BRASIL: PRÓDIGO EM FAZER LEIS, OMISSO EM CUMPRI-LAS

 

         Como todo o respeito que merece o santa-mariense Mariano Beltrame, Secretário de Segurança do Rio de Janeiro, sei que ele conhece o Código Penal e que lá existem instrumentos mais do que suficientes para prevenir e punir pessoas que, em manifestações públicas ou fora delas, pratiquem delitos de lesão corporal, homicídio, dano ao patrimônio público e particular e invasão.

         Sei também que ele está bem intencionado, mas como sabemos, o inferno está cheio de boas intenções.

         Em vista de lamentável e absolutamente condenável morte de um cinegrafista de televisão, abre-se a temporada de modificação de leis e criação de novas, como se isso fosse uma solução mágica, mas que é, na verdade, mera e vergonhosa manobra diversionista.

         O mesmo aconteceu quando da morte de uma jovem e talentosa atriz global, assassinada por outro ator global e sua esposa, no início da década de 1990, e que acabou gerando o monstrengo chamado Lei dos Crimes Hediondos, que não serve para nada e não resolveu nada.

         Atuamos por espasmos, movidos pelo horror de uma morte evitável, e produzimos excrescências jurídicas que só servem para aumentar a “sensação” de segurança e justificar a existência do sistema legislativo.

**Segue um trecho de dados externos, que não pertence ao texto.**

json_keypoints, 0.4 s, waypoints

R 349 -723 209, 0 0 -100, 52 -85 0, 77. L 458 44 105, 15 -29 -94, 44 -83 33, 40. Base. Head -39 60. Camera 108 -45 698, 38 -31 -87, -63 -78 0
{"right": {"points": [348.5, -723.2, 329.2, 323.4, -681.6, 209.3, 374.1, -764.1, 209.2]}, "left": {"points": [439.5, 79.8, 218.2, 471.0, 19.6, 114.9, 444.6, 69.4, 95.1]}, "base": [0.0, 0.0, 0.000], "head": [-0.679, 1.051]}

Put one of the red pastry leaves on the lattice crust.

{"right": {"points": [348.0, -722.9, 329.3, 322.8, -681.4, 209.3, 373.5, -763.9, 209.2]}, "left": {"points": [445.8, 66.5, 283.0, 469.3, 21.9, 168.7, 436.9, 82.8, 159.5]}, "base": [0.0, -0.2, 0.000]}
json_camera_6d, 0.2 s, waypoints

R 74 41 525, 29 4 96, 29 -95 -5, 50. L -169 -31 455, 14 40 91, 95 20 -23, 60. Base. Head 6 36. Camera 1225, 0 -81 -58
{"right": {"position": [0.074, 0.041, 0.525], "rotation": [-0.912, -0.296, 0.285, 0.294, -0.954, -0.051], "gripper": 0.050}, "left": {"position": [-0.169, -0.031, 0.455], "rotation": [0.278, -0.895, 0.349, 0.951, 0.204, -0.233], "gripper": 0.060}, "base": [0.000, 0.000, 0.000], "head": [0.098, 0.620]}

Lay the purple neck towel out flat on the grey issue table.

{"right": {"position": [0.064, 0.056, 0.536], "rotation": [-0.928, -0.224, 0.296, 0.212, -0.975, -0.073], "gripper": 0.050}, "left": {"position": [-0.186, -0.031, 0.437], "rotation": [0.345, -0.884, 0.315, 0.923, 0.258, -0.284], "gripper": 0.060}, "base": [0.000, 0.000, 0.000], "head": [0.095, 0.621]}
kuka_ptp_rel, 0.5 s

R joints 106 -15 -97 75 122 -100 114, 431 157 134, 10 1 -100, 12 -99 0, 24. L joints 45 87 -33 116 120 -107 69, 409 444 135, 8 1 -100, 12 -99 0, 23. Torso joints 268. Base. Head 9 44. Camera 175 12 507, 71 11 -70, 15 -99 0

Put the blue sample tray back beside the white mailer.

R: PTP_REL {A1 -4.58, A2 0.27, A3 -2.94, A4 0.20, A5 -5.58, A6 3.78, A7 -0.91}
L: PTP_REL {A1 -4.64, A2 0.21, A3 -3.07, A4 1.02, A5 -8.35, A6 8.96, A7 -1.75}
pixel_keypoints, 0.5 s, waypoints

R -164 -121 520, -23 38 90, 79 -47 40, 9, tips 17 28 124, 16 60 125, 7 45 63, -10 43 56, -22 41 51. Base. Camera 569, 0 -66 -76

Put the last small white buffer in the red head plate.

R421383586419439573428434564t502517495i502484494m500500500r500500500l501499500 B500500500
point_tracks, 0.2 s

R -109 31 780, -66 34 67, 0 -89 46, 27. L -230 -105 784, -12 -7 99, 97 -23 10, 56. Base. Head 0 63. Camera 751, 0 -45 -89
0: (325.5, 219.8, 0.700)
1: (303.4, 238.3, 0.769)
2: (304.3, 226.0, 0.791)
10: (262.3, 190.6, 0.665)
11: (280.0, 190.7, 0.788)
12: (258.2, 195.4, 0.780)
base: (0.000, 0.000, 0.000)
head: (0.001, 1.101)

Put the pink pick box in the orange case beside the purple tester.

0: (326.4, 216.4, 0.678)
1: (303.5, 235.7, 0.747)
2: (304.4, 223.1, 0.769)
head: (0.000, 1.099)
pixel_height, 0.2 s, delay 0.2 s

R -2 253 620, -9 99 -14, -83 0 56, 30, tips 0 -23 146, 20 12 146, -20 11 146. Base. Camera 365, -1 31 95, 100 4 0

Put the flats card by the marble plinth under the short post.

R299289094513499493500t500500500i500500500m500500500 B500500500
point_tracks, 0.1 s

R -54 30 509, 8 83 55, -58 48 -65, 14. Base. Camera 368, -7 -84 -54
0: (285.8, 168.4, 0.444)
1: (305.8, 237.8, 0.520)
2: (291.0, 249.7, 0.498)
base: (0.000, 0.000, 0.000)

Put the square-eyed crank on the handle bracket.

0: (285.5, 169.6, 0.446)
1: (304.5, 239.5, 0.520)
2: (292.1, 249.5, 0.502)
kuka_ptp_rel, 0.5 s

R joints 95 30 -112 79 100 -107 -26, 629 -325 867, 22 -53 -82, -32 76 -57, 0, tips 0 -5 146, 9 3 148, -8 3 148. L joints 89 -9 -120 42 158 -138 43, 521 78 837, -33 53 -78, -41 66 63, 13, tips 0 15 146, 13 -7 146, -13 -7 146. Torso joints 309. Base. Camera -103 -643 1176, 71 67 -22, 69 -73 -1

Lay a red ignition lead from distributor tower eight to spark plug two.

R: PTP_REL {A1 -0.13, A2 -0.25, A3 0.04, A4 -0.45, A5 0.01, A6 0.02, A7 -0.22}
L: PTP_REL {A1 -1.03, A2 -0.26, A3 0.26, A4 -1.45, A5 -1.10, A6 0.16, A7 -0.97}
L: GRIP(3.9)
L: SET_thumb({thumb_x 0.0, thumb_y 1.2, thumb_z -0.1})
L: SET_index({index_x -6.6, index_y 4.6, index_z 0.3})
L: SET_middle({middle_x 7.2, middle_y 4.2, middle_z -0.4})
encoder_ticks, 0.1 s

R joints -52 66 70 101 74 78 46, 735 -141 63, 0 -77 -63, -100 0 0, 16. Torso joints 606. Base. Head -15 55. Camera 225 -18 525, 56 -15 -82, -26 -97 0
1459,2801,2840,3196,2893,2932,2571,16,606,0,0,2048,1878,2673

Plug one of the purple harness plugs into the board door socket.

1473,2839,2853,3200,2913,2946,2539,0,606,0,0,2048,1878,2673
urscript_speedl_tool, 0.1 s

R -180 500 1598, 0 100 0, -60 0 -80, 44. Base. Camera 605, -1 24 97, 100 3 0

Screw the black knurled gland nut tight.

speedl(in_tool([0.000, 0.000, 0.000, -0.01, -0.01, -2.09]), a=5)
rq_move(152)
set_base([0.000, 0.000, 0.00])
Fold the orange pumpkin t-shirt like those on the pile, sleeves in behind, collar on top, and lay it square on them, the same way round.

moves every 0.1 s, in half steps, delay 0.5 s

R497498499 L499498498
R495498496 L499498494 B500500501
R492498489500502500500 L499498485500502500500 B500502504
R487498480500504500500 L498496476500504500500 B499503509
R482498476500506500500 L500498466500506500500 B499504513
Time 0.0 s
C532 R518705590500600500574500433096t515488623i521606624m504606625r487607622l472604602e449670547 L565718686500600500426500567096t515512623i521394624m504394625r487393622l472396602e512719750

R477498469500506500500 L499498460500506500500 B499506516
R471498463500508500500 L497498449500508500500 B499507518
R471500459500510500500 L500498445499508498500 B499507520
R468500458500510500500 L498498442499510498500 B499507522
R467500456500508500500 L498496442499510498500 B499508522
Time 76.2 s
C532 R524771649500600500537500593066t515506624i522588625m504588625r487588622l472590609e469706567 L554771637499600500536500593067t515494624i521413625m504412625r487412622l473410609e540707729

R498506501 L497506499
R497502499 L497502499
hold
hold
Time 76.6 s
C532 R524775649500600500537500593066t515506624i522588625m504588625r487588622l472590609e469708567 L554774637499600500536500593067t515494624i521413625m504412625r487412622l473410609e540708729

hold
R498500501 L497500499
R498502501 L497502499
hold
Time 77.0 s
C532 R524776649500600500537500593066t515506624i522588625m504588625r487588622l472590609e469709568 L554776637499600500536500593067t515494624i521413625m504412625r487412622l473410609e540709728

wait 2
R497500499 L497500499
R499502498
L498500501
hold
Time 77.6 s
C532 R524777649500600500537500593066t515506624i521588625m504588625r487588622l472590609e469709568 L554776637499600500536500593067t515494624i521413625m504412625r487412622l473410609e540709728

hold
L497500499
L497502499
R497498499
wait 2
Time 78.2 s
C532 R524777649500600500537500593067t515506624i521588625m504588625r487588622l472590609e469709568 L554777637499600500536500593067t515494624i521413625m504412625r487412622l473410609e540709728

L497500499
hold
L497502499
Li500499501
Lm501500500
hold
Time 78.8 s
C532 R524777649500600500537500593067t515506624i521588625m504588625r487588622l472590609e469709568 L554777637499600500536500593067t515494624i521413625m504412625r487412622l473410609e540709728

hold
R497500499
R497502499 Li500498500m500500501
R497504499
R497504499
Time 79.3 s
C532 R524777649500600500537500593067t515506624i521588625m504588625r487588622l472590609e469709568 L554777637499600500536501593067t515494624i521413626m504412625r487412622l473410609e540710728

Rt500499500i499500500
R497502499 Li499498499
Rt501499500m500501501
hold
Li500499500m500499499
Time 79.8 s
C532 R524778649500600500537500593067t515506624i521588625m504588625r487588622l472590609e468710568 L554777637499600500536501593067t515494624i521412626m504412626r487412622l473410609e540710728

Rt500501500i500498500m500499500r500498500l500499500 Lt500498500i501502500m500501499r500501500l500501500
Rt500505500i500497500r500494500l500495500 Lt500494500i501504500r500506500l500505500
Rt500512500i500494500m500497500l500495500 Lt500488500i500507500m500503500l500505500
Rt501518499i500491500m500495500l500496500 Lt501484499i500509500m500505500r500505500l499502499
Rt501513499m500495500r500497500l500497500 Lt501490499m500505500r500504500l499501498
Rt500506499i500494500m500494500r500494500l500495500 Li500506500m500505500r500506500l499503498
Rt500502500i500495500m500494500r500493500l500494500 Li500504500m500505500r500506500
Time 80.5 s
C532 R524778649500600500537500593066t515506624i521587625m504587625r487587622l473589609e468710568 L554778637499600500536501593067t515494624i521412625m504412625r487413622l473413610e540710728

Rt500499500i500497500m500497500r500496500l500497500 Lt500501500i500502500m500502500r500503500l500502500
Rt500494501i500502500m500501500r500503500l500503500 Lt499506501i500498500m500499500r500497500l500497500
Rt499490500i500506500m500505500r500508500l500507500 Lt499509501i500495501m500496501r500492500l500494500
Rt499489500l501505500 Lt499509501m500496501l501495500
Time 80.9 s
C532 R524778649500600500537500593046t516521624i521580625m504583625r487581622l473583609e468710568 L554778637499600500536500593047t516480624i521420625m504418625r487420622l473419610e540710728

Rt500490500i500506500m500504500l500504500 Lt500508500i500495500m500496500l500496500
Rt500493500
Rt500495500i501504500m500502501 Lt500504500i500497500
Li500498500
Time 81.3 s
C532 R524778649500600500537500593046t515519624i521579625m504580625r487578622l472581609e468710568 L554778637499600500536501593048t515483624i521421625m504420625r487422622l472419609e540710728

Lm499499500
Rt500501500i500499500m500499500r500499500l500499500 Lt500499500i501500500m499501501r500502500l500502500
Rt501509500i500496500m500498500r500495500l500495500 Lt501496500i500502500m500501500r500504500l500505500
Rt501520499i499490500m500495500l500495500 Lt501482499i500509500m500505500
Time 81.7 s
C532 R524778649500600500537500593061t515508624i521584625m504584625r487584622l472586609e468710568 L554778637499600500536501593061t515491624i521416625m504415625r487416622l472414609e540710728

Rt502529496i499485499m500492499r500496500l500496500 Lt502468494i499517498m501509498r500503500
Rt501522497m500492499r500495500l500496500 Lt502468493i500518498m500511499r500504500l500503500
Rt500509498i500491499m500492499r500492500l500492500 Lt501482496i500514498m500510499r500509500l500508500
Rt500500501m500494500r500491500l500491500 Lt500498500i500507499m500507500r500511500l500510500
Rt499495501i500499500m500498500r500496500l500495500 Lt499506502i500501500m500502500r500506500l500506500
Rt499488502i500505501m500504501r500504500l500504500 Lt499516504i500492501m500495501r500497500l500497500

         Porque as autoridades de segurança não atuam durante as manifestações prendendo quem quebra, saqueia e incendeia, se estes são atos claramente criminosos, que transbordam qualquer conceito de direito à livre expressão de ideias?

Eu desconfio que interessa a alguns o radicalismo, as mortes e os saques, pois permitem o endurecimento das leis e da repressão, sonho dourado da direita que prega a volta do regime militar. Já os manifestantes servem de massa de manobra dos radicais. Estão a serviço dos radicais ou são burros o suficiente para servirem aos que pregam o fim da democracia!

Uma coisa é certa: leis criadas no afogadilho, com o único intuito de dar uma resposta fácil à sociedade tem tudo para dar errado. Em termos de segurança não existem soluções fáceis, mas pensar dói.

E a vítima será a sociedade.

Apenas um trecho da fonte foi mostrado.